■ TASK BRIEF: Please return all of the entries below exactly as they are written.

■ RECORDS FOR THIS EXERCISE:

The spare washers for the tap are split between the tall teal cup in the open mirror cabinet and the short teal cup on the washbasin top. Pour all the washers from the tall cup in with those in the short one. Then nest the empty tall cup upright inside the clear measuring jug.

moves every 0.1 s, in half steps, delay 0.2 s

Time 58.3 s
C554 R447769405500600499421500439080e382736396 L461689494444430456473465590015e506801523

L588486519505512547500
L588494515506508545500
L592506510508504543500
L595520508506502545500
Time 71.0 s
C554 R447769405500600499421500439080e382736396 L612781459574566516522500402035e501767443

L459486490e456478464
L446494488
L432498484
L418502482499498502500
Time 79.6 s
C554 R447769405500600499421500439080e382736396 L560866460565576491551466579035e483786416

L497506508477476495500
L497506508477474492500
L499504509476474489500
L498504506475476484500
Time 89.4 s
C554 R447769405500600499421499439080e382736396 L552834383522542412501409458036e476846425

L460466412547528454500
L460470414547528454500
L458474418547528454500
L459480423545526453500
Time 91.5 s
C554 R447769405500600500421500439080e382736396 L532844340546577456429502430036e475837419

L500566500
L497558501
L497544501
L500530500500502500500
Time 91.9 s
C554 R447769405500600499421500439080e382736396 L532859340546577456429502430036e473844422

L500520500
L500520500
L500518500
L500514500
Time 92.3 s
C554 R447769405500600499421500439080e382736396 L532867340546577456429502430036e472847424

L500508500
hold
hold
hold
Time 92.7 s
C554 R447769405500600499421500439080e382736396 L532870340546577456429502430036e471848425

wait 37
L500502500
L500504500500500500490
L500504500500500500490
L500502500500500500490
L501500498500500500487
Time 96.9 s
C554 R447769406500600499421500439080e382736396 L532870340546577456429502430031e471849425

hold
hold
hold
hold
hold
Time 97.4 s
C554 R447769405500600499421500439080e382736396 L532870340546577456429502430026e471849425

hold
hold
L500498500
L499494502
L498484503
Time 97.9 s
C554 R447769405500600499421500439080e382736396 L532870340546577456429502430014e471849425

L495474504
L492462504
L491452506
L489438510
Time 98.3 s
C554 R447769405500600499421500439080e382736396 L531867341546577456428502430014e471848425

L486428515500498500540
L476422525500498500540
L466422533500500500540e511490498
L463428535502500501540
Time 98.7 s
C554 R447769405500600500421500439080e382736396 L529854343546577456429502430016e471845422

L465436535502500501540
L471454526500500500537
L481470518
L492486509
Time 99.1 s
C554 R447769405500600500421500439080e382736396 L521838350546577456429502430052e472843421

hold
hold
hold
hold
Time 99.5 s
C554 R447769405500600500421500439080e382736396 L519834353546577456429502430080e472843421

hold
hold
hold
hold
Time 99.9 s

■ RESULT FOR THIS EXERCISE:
The spare washers for the tap are split between the tall teal cup in the open mirror cabinet and the short teal cup on the washbasin top. Pour all the washers from the tall cup in with those in the short one. Then nest the empty tall cup upright inside the clear measuring jug.

moves every 0.1 s, in half steps, delay 0.2 s

Time 58.3 s
C554 R447769405500600499421500439080e382736396 L461689494444430456473465590015e506801523

L588486519505512547500
L588494515506508545500
L592506510508504543500
L595520508506502545500
Time 71.0 s
C554 R447769405500600499421500439080e382736396 L612781459574566516522500402035e501767443

L459486490e456478464
L446494488
L432498484
L418502482499498502500
Time 79.6 s
C554 R447769405500600499421500439080e382736396 L560866460565576491551466579035e483786416

L497506508477476495500
L497506508477474492500
L499504509476474489500
L498504506475476484500
Time 89.4 s
C554 R447769405500600499421499439080e382736396 L552834383522542412501409458036e476846425

L460466412547528454500
L460470414547528454500
L458474418547528454500
L459480423545526453500
Time 91.5 s
C554 R447769405500600500421500439080e382736396 L532844340546577456429502430036e475837419

L500566500
L497558501
L497544501
L500530500500502500500
Time 91.9 s
C554 R447769405500600499421500439080e382736396 L532859340546577456429502430036e473844422

L500520500
L500520500
L500518500
L500514500
Time 92.3 s
C554 R447769405500600499421500439080e382736396 L532867340546577456429502430036e472847424

L500508500
hold
hold
hold
Time 92.7 s
C554 R447769405500600499421500439080e382736396 L532870340546577456429502430036e471848425

wait 37
L500502500
L500504500500500500490
L500504500500500500490
L500502500500500500490
L501500498500500500487
Time 96.9 s
C554 R447769406500600499421500439080e382736396 L532870340546577456429502430031e471849425

hold
hold
hold
hold
hold
Time 97.4 s
C554 R447769405500600499421500439080e382736396 L532870340546577456429502430026e471849425

hold
hold
L500498500
L499494502
L498484503
Time 97.9 s
C554 R447769405500600499421500439080e382736396 L532870340546577456429502430014e471849425

L495474504
L492462504
L491452506
L489438510
Time 98.3 s
C554 R447769405500600499421500439080e382736396 L531867341546577456428502430014e471848425

L486428515500498500540
L476422525500498500540
L466422533500500500540e511490498
L463428535502500501540
Time 98.7 s
C554 R447769405500600500421500439080e382736396 L529854343546577456429502430016e471845422

L465436535502500501540
L471454526500500500537
L481470518
L492486509
Time 99.1 s
C554 R447769405500600500421500439080e382736396 L521838350546577456429502430052e472843421

hold
hold
hold
hold
Time 99.5 s
C554 R447769405500600500421500439080e382736396 L519834353546577456429502430080e472843421

hold
hold
hold
hold
Time 99.9 s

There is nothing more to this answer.